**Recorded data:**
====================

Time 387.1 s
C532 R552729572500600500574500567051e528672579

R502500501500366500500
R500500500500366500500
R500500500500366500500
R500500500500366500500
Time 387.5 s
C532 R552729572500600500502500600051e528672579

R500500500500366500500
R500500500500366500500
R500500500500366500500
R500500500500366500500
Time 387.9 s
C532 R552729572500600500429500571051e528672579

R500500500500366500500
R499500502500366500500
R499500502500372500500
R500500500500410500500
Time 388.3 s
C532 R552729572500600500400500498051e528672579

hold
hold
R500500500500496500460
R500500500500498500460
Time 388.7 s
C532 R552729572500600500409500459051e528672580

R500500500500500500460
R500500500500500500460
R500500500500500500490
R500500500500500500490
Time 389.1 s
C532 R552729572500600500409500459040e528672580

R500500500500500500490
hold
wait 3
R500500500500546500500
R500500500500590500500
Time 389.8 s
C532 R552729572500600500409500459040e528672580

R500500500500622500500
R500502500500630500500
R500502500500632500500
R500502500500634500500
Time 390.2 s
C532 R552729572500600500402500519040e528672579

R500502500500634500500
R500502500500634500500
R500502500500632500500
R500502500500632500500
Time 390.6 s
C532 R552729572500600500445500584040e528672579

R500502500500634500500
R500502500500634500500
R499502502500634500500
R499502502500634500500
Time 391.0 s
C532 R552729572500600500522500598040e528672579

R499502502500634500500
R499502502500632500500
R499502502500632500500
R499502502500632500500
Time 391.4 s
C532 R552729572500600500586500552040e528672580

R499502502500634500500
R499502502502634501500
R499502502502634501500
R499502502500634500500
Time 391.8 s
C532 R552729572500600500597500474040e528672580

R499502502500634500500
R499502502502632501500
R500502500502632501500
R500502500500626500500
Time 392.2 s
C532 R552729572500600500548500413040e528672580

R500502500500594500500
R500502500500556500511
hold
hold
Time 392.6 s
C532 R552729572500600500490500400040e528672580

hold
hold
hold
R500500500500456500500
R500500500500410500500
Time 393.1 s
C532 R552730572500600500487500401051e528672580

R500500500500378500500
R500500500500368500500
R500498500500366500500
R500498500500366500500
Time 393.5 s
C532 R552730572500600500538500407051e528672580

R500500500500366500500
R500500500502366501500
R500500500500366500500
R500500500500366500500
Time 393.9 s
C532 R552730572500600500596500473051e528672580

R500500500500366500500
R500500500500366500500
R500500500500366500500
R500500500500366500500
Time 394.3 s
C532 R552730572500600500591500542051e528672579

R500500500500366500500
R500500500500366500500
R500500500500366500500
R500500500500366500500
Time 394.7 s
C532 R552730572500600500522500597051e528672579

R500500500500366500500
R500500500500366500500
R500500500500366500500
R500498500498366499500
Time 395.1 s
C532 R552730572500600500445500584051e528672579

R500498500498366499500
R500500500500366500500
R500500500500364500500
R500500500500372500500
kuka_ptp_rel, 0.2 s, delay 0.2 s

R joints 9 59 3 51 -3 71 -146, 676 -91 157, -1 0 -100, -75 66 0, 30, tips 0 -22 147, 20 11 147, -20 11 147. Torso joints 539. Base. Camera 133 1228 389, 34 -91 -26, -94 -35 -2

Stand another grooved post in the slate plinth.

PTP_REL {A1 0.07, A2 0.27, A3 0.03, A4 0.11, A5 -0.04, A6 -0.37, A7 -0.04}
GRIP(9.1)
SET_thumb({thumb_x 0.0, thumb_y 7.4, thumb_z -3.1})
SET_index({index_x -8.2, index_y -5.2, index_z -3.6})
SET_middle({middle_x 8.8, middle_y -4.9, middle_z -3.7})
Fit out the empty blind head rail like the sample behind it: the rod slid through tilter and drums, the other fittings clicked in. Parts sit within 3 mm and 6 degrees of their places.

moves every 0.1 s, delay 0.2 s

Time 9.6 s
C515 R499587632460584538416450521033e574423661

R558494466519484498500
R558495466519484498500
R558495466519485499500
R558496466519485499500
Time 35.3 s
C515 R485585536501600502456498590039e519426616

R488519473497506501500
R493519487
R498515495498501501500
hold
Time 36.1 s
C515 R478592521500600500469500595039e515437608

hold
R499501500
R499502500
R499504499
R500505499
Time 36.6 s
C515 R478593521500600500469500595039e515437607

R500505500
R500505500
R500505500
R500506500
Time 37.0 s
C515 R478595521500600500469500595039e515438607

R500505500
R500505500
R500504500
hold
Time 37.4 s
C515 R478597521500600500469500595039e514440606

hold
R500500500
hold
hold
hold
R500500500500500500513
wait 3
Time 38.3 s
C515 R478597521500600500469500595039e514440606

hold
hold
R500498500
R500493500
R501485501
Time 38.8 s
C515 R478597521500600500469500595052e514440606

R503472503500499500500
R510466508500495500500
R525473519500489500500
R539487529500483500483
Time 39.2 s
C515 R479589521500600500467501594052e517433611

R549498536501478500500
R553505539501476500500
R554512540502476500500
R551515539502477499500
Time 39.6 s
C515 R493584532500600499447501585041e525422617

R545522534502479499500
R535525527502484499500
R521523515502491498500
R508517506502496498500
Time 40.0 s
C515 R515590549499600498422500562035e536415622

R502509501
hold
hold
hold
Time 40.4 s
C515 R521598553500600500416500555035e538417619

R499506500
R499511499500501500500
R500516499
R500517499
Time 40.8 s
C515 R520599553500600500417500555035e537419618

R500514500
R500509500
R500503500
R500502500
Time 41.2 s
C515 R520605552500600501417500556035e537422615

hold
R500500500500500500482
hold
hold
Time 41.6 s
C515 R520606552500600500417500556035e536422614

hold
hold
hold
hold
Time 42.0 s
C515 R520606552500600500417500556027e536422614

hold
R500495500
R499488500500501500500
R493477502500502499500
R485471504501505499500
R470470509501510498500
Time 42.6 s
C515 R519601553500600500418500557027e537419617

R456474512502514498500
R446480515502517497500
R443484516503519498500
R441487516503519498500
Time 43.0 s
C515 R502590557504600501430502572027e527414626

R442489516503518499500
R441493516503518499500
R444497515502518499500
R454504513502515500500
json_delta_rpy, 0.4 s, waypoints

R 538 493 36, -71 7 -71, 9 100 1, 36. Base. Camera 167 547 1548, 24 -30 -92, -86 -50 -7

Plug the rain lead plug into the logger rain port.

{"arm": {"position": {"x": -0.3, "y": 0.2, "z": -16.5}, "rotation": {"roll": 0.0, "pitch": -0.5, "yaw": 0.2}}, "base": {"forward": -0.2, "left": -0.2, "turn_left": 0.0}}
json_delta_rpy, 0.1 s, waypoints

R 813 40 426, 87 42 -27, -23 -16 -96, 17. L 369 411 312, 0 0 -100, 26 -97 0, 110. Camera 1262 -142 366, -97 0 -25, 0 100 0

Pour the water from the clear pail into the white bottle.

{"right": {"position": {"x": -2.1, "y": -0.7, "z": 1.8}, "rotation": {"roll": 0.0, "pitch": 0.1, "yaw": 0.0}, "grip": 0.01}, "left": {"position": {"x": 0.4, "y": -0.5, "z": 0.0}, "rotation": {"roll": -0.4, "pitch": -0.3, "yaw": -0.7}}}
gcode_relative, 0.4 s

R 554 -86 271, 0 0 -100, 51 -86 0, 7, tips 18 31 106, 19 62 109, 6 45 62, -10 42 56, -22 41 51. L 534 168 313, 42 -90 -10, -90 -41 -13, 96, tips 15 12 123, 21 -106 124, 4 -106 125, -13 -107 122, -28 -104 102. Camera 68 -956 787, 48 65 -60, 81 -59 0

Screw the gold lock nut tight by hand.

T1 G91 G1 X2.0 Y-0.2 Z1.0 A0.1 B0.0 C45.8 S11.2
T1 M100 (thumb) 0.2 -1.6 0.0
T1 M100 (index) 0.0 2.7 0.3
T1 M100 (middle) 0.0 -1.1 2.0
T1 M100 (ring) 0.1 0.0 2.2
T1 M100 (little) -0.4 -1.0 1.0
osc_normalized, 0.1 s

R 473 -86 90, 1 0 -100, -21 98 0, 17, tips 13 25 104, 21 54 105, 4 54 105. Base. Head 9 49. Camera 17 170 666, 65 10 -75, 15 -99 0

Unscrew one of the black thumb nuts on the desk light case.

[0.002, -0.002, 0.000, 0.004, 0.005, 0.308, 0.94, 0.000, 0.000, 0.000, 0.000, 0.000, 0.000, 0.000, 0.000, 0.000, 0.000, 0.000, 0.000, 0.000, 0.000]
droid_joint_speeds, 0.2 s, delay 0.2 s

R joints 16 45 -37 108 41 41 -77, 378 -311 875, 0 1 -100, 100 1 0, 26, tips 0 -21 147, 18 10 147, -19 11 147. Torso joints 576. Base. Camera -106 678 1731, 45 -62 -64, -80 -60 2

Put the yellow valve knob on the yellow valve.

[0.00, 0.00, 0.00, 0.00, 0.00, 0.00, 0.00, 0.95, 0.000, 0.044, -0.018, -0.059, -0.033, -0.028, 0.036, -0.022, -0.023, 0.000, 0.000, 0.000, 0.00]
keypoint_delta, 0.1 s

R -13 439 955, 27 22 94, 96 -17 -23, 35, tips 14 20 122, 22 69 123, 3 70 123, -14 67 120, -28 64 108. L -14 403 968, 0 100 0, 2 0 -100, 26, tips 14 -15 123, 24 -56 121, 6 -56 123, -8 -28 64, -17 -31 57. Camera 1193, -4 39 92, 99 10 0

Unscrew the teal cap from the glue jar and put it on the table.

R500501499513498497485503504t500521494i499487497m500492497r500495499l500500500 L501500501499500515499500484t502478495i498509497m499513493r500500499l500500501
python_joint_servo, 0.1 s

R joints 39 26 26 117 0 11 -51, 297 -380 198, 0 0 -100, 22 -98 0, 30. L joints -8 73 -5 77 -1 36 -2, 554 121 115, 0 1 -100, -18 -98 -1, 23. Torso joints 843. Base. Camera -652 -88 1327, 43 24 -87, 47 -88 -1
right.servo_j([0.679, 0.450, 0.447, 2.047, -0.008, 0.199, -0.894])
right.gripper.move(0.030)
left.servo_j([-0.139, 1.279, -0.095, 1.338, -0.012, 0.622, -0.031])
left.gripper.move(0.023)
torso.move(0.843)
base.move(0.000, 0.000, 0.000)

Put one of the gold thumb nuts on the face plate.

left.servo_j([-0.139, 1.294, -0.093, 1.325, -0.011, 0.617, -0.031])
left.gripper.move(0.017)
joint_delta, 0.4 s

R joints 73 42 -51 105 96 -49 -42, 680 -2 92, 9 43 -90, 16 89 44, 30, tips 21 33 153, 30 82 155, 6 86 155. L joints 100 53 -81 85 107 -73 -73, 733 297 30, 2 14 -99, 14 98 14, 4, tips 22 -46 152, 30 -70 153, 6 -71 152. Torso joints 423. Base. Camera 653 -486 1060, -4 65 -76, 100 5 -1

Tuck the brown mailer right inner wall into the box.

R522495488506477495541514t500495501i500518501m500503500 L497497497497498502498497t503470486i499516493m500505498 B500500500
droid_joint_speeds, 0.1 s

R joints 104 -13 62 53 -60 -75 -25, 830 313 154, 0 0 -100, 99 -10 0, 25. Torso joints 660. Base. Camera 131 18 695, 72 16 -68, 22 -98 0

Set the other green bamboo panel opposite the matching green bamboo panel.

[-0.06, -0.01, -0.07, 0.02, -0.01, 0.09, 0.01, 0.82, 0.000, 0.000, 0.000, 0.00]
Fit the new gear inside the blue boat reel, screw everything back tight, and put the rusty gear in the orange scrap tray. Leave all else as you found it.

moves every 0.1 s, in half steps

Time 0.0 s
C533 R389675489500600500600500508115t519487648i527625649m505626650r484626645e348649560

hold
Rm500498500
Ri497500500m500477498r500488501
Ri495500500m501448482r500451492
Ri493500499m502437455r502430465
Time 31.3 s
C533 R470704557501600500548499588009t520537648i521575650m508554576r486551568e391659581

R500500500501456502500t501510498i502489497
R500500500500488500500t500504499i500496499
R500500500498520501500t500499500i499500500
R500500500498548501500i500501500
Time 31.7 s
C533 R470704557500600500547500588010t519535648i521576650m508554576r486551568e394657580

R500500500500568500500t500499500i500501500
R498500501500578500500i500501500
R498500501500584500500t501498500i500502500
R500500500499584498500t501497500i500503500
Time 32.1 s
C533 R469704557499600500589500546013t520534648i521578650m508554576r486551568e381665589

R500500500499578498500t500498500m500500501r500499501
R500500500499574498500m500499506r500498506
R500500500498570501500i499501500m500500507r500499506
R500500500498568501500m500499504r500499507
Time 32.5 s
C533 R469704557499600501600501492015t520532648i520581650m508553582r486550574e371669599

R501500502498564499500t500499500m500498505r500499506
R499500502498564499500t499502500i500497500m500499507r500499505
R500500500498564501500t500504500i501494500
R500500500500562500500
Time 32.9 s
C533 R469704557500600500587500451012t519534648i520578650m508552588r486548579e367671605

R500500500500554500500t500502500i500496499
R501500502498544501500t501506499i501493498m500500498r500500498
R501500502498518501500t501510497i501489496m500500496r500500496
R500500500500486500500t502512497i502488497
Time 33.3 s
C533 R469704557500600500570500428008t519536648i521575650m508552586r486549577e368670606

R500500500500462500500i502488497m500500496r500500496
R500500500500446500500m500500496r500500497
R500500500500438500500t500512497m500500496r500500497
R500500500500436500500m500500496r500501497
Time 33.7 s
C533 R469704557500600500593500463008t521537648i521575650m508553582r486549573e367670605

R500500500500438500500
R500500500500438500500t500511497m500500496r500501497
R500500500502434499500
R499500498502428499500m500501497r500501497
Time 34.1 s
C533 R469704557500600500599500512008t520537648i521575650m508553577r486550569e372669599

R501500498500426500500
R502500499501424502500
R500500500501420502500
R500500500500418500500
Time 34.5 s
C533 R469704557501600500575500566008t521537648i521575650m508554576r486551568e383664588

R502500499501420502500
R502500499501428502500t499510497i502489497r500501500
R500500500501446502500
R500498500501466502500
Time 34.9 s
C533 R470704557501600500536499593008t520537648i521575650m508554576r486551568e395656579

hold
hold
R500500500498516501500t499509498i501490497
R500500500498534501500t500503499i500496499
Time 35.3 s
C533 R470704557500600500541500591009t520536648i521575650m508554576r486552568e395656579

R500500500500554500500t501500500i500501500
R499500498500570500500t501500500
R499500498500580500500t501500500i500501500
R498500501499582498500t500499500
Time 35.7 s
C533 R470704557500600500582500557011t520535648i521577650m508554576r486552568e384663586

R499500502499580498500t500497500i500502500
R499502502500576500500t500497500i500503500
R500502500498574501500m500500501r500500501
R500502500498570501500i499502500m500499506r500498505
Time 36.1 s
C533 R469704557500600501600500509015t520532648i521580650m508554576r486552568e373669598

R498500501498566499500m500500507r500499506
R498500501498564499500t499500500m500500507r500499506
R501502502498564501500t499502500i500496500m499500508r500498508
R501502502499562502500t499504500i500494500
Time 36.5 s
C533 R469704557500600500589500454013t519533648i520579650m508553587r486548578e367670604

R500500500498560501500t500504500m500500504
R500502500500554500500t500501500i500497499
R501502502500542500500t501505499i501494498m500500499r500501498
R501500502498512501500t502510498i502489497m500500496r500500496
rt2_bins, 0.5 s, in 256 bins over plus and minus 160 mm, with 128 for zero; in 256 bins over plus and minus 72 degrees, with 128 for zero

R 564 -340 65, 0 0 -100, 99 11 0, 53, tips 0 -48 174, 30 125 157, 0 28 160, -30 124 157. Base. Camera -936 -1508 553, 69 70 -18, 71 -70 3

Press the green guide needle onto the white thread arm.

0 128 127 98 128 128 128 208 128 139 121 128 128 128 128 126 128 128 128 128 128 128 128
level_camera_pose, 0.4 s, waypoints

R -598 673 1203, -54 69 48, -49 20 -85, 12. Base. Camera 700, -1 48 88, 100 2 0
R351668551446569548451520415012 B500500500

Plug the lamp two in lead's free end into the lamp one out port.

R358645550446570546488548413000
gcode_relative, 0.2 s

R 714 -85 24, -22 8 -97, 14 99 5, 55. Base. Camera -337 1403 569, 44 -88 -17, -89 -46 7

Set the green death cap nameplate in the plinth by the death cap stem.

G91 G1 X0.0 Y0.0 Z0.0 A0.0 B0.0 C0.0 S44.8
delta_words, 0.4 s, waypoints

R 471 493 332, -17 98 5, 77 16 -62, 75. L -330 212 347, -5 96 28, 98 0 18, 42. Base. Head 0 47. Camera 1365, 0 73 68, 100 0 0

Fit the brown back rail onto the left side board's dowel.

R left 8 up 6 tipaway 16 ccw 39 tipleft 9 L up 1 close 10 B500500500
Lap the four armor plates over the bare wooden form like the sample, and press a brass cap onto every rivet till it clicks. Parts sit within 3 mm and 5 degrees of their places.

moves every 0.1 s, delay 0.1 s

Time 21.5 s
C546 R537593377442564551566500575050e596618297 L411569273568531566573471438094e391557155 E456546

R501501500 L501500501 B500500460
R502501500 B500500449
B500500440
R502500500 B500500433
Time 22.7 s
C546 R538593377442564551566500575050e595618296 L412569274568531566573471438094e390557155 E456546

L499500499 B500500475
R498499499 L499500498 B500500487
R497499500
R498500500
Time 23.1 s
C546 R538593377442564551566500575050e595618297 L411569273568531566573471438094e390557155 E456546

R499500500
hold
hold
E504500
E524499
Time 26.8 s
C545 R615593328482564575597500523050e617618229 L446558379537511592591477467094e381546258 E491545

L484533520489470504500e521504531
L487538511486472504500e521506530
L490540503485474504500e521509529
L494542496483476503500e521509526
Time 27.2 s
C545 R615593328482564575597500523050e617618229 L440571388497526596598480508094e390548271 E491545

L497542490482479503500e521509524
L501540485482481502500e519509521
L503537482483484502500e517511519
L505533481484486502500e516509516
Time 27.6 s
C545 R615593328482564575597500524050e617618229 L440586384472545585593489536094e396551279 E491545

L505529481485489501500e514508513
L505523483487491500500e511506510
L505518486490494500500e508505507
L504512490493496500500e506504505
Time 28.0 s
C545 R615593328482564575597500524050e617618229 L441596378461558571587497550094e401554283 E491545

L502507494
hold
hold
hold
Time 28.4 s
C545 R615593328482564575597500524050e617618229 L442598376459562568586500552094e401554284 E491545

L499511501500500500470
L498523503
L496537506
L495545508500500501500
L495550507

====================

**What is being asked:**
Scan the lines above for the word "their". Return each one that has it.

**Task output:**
Fit out the empty blind head rail like the sample behind it: the rod slid through tilter and drums, the other fittings clicked in. Parts sit within 3 mm and 6 degrees of their places.
Lap the four armor plates over the bare wooden form like the sample, and press a brass cap onto every rivet till it clicks. Parts sit within 3 mm and 5 degrees of their places.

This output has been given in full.